我有个关于某个代码的问题。我在python中做了一个关于字符串的练习。我想出了正确的逻辑，但由于某种原因，for循环中的输出没有正确返回。相反，返回全局值。我不太熟悉Python，但是有什么方法可以解决这个问题吗？

def song_decoder(song):
    global Ret

    Ret = ""

    Ret = song.replace("WUB", " ")
    Ret = Ret.strip()
    Ret += "1"

    space = False
    for i in range(0, len(Ret)):
        if Ret[i] == "1":
            Ret = Ret[:i]
            break
        elif Ret[i] == " ":
            if space is False:
                space = True
            else:
                if i+1 == len(Ret):
                    Ret = Ret[:i]
                else:
                    Ret = Ret[:i] + Ret[(i+1):]
        else:
            space = False

    return Ret

测试代码：

def test_song_decoder(self):
    self.assertEquals(song_decoder("AWUBBWUBC"), "A B C","WUB should be replaced by 1 space")
    self.assertEquals(song_decoder("AWUBWUBWUBBWUBWUBWUBC"), "A B C","multiples WUB should be replaced by only 1 space")
    self.assertEquals(song_decoder("WUBAWUBBWUBCWUB"), "A B C","heading or trailing spaces should be removed")

第二个测试失败，然后返回'A B C'。

Answer 1

首先，您没有必要在这里使Ret成为全局的。所以最好去掉那条线。

第二，缺少一个测试，它将给您另一个提示：

>>> song_decoder("AWUBBWUBC")
'A B C'
>>> song_decoder("AWUBWUBBWUBWUBC")
'A B C'
>>> song_decoder("AWUBWUBWUBBWUBWUBWUBC")
'A  B  C'

如您所见，两个WUB被正确地替换为一个空格。当有三个时，问题就出现了。这应该会给您一个提示，即在进行替换之后，空间检测不能正常工作。

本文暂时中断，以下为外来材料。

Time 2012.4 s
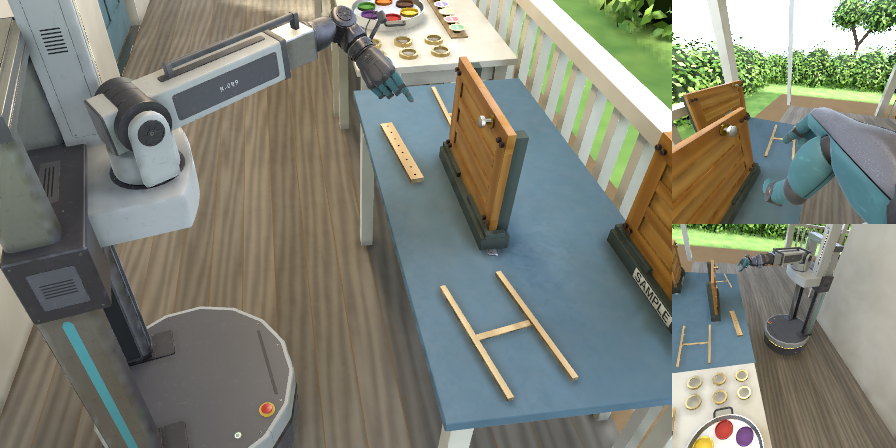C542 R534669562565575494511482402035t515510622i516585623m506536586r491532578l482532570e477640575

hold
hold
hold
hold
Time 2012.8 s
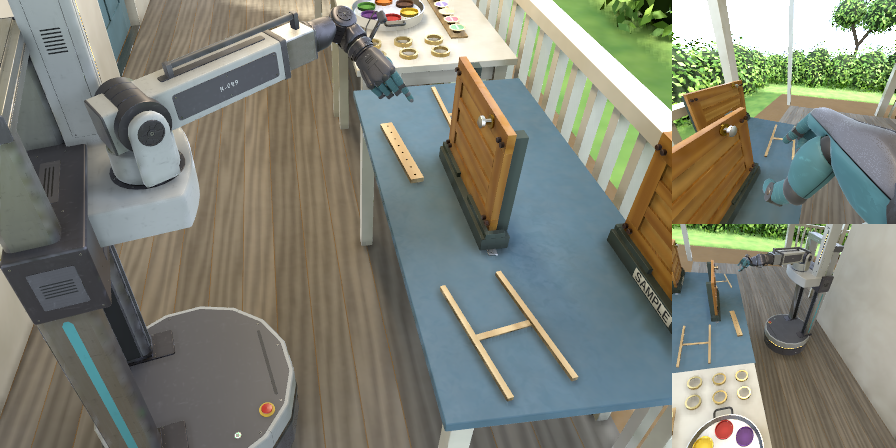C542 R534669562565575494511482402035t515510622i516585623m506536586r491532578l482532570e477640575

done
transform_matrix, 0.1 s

这样做的原因其实相当简单：

# you iterate over the *initial* length of Ret
for i in range(0, len(Ret)):
    # ...
    elif Ret[i] == " ":
        if space is False:
            space = True
        else:
            # when you hit a space and you have seen a space directly
            # before then you check the next index…
            if i+1 == len(Ret):
                Ret = Ret[:i]
            else:
                # … and remove the next index from the string
                Ret = Ret[:i] + Ret[(i+1):]

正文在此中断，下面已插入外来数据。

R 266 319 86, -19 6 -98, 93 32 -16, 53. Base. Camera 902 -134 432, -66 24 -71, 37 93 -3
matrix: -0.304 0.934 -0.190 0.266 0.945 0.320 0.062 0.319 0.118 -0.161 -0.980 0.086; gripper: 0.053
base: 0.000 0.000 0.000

    # now at the end of the loop, `i` is incremented to `i + 1`
    # although you have already removed the character at index `i`
    # making the next character you would have to check belong to
    # index `i` too

因此，结果是跳过第二个空格后直接出现的字符(移除该字符)。所以不可能这样检测到三个空格，因为你总是跳过第三个空格。

一般来说，在进行修改时迭代一些内容是一个非常糟糕的主意。在您的例子中，您正在迭代字符串的长度，但是字符串实际上一直在变短。所以你真的应该避免那样做。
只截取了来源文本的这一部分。